Online Disciplemaking

A Comprehensive Course in Biblical Discipleship

Welcome to the growing number of God’s people around the world who desire to learn how to follow Jesus’ strategy and methods for evangelizing, nurturing, influencing, training, and developing people to know God and live under His sovereign rule and reign. What is causing them to reconsider Jesus and the way He trained and shaped the lives of the Twelve to follow Him without reservation and to take the gospel to every nation? Perhaps it is something they heard, read, or experienced about the church’s ineffectiveness and superficiality in the modern world.1 Another possibility is that some have tired of the many creative, attractive, and expensive programs designed to attract new people to church to hear paid professionals. They have not seen these efforts produce lasting fruit nor a leadership commitment to help new believers progressively grow in conformity to Jesus Christ.

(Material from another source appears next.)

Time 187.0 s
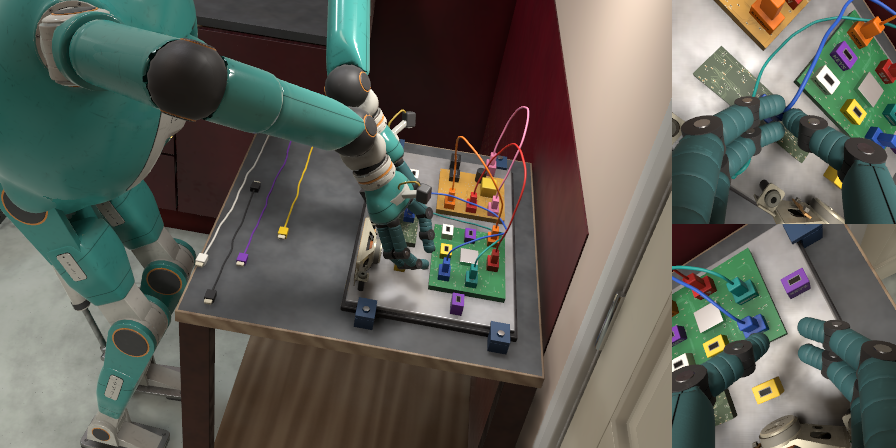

Whatever the reason, many are now longing to be passionately engaged in a relational ministry of spiritual multiplication rather than sitting on the sidelines watching from afar. They have been called to serve and are interested in personally spending time with a few people who need their love, encouragement, leadership, guidance, instruction, and accountability until they become spiritually mature in Christ and are able, in time, to begin investing in others who can also reach and disciple others.

About this Course

This course of study is designed to help you better understand and obey the Great Commission of Jesus Christ by the power of the Holy Spirit (Mt. 28:18-20; Acts 1:8) and to prepare you to become a mature, reproducing disciple by the grace of God and according to the Word of God. It is a great privilege, as well as our collective duty, to be involved in building Christ’s church by following His example and the principles, patterns, and methods He employed when He trained the Twelve. “Our responsibility,” says Dr. Howard Hendricks, “is to do the best we can to bring our own lives under Christ’s lordship and then influence the handful of people God brings our way to do the same.”2 This should be a life-long endeavor, as Hendricks reminds us: “You will never retire from the Christian life, which means that until the day you die, someone somewhere ought to have the benefit of gleaning from your life.”3

The Means of Penetrating the World

Jesus reminded His disciples, “You did not choose Me, but I chose you, and appointed you, that you should go and bear fruit, and that your fruit should remain” (Jn. 15:16a). Becoming an effective and fruitful disciplemaker involves a process in which we recognize that we have been justified by grace alone through Christ alone, are being sanctified by the work of God’s free grace, and are unreservedly committed to kingdom service in His name. Like John the Baptist, we are called to “bear witness of the light, that all might believe through him” (Jn. 1:7). “The calling of the kingdom,” Dr. Edmund Clowney noted, “is the power of God that brings us from darkness into light and sets us as lights in the darkness.”4 “Freely you received, freely give,” Jesus instructed His disciples (Mt. 10:8). We must not “remain insulated and isolated from the world” when we are “commanded to penetrate it. How can we be the salt of the earth if we never get out of the salt-shaker?”5

From the beginning, the mission of Jesus involved sending His disciples to those who were living in spiritual darkness without hope (Eph. 2:12; Mt. 10). Jesus prayed to His Father, “As Thou didst send Me into the world, I also have sent them into the world” (Jn. 15:18). Jesus’ strategy for spreading the gospel to every nation was costly to Him (I Cor. 6:20) and requires all of His followers to make whatever sacrifices are necessary to accomplish His colossal mission. C.T. Studd renounced all of his inherited wealth and popularity as a Cambridge cricket player to serve Christ in China, India, and Africa. At the age of 52, he wrote these words: “If Jesus Christ be God and died for me, then no sacrifice can be too great for me to make for Him.”6 The German theologian Dietrich Bonhoeffer wrote powerfully about the cost of discipleship: “The only man who has the right to say that he is justified by grace alone is the man who has left all to follow Christ.”7 Our obedience and unconditional surrender to His will demonstrates our love for Jesus (Jn. 14:21). We must align our purpose in life with God’s eternal purpose. In other words, as Dr. Clowney says, “The purpose of your life must be the purpose of Christ’s death.”8 We are called by Him to proclaim the good news of the life, death, and resurrection of Jesus Christ to a lost world, submit to His lordship in every area of our lives by His grace, and faithfully walk alongside others so that they, too, may know, love, and follow Him. This is biblical discipleship.